The in-house PG&E employees are now training their replacements: workers from Tata Consultancy, an India-based contracting company. Some of the replacements are in the U.S. on H-1B visas.

These workers come in, learn the ropes and then send the IT work to be done cheaply in India — by training workers in their home country to do those jobs. PG&E did not make any affected workers available to comment.

The company is far from the first to outsource like this. Disney, Toys R Us, universities and other utilities like Southern California Edison have done it.

"When this was happening 10 years ago, it wasn't as blatant," says Paul Almeida, with the union federation AFL-CIO. "But it's gone on for so long, and it's become part of the business model."

He says the H-1B visa has become, unfortunately, a critical part of this outsourcing business model. Multinational contractors like Tata Consultancy get thousands of H-1B visas for their workers. This visa is intended for high-skilled employees who can't be found in the U.S. — not people doing standard IT work.

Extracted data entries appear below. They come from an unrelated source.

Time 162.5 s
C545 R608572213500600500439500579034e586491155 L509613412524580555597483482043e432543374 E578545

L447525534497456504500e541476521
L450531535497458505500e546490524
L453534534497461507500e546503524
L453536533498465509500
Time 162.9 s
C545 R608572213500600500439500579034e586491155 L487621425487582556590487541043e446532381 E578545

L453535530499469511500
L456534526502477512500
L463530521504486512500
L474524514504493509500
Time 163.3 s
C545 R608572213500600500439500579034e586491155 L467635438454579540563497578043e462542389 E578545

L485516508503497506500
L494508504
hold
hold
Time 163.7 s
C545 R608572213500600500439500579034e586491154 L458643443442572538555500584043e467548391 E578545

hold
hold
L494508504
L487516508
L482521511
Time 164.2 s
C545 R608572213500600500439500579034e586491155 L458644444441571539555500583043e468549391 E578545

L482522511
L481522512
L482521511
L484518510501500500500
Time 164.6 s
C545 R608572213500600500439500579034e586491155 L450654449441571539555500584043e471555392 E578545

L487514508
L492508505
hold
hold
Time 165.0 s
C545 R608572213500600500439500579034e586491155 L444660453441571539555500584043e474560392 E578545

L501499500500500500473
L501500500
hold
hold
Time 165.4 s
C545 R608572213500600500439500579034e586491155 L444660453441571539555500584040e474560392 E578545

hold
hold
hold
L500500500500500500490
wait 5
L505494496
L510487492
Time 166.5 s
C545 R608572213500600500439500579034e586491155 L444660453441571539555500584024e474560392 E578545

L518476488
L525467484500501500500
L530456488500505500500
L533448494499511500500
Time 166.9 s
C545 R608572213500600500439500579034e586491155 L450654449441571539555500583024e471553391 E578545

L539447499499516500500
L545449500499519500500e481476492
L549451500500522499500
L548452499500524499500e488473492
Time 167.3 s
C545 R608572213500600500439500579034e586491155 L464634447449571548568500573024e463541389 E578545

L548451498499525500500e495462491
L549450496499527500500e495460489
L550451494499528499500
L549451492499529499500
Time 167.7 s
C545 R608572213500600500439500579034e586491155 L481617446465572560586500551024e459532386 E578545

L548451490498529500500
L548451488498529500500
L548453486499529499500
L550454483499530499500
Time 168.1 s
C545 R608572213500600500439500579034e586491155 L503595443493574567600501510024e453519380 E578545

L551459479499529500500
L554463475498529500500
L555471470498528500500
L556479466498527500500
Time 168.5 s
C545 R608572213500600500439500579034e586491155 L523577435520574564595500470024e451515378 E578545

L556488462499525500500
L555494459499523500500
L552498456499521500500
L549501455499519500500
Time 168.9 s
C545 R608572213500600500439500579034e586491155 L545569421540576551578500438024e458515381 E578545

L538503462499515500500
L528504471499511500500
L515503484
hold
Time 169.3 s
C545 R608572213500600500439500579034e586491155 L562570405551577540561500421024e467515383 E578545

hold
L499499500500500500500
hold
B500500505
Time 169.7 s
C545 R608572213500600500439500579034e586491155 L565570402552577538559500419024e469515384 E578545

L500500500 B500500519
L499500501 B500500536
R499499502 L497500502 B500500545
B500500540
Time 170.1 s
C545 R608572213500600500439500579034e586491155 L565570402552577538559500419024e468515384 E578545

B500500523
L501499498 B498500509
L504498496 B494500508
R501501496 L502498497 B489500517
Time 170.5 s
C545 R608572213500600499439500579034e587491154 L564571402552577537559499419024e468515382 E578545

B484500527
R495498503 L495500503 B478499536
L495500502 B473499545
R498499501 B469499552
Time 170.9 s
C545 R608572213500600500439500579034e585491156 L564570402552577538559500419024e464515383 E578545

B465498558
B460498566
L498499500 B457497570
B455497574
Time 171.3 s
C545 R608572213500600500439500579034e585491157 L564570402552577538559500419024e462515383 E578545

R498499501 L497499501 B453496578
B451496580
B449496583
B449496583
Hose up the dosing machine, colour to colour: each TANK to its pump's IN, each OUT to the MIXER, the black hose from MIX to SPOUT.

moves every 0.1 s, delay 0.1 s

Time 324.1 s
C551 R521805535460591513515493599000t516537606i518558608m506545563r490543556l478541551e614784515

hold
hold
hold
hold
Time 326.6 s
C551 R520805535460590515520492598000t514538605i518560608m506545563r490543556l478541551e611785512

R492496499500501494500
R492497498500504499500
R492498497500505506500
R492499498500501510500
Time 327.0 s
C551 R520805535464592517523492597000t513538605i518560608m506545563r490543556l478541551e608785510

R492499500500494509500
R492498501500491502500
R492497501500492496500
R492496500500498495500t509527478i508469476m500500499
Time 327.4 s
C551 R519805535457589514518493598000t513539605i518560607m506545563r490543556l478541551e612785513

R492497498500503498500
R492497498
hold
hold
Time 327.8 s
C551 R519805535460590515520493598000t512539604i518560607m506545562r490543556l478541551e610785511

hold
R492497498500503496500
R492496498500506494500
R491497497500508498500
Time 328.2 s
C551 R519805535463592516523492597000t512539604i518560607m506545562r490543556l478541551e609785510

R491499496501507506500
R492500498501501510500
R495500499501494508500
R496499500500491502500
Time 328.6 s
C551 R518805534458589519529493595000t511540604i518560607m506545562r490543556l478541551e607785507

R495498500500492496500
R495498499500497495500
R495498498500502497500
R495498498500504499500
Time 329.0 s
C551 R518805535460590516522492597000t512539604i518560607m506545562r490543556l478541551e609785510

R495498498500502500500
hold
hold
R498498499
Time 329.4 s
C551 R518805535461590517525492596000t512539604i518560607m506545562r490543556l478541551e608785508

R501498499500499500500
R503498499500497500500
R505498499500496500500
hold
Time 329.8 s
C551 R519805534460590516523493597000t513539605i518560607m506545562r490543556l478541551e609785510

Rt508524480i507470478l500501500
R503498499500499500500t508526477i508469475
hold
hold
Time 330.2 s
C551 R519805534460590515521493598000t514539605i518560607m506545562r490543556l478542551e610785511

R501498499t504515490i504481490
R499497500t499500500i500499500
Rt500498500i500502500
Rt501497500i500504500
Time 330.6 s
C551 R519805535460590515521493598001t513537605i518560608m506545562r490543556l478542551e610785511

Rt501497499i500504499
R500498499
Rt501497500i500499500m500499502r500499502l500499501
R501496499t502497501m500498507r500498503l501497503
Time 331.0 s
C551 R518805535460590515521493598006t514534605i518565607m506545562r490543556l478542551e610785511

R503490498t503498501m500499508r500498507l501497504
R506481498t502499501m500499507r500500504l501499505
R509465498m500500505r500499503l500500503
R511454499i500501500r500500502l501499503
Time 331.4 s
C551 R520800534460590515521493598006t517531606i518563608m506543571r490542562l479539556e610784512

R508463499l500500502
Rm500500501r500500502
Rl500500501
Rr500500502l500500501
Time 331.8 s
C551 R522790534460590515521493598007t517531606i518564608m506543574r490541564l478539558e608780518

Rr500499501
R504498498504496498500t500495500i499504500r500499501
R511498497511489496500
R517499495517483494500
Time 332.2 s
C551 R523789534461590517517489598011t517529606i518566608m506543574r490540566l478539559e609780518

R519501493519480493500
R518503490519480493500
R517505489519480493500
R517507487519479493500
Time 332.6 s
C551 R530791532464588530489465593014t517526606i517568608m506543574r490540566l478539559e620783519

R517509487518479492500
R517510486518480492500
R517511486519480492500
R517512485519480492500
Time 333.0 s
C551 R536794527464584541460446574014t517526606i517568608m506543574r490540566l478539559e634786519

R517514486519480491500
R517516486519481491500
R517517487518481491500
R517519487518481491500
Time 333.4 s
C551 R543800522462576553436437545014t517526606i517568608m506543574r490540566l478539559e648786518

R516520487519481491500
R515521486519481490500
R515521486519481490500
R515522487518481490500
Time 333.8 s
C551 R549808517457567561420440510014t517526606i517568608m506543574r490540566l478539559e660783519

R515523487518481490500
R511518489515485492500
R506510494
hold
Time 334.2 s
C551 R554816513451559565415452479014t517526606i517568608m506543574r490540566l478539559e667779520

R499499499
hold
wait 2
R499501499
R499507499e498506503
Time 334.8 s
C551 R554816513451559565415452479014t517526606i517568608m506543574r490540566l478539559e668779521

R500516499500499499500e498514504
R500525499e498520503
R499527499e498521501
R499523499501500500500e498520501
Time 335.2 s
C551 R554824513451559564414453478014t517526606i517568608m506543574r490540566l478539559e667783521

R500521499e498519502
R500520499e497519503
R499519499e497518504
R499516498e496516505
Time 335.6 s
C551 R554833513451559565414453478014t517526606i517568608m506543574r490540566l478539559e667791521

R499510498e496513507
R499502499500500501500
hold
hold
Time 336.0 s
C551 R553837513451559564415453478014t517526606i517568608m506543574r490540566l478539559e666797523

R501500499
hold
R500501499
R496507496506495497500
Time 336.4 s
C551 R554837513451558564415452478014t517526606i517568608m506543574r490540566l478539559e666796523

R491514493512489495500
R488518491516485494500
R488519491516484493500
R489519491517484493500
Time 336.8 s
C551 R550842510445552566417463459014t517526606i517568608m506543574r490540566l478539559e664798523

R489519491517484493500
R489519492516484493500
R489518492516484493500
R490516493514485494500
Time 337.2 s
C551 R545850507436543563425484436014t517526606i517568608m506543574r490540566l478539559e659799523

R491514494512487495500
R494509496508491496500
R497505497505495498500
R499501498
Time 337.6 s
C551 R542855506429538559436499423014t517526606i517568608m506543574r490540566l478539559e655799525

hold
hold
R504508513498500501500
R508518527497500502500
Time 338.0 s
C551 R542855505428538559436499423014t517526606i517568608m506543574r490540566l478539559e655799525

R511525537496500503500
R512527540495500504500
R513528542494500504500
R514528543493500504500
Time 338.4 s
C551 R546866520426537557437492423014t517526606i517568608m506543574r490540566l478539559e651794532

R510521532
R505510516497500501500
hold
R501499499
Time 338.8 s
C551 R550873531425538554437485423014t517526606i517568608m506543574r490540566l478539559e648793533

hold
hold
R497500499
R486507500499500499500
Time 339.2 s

Almeida says outsourcers such as Tata are misusing the system and undercutting U.S. workers.

"Where does it end?" he asked. "We told our kids for years to go to school and get jobs in tech, and now there's nothing for them."

Tata Consultancy did not return a request for comment.

For years, lawmakers in Washington have tried and failed to reform the H-1B system. It's contentious. On one side are labor advocates like Almeida. On the other are tech companies like Google and Facebook that say they can't get enough visas for top foreign talent.

There's a cap on the number of H-1Bs issued every year and a random lottery to award them. This means sometimes foreign graduates from top U.S. universities, places like the Massachusetts Institute of Technology and the University of California, Berkeley, can't get one.

Gali Gordon, an immigration lawyer in San Francisco, recalls a client of hers who repeatedly lost the lottery.

"We filed three years in a row for him," she says. "He was unsuccessful, and he eventually went back to Europe and started a company, and to my knowledge, he's there."

There are currently three H-1B reform bills in Congress, some of which are more friendly to concerns of the tech industry and others to those of labor advocates.

In addition to these bills, a draft executive order from the White House has been leaked to the media. The order is vague, but it suggests the Trump administration could make major changes to the H-1B and a number of other visas.

Gordon says the executive order is adding a layer of chaos to the whole issue.

"It is crazy right now," she says. "People are scared, companies are worried, there's a lot of uncertainty, and companies are thinking about backup plans."

At PG&E, the IT workers training their replacements are thinking of backup plans of their own.

They will be out of jobs in the next few months.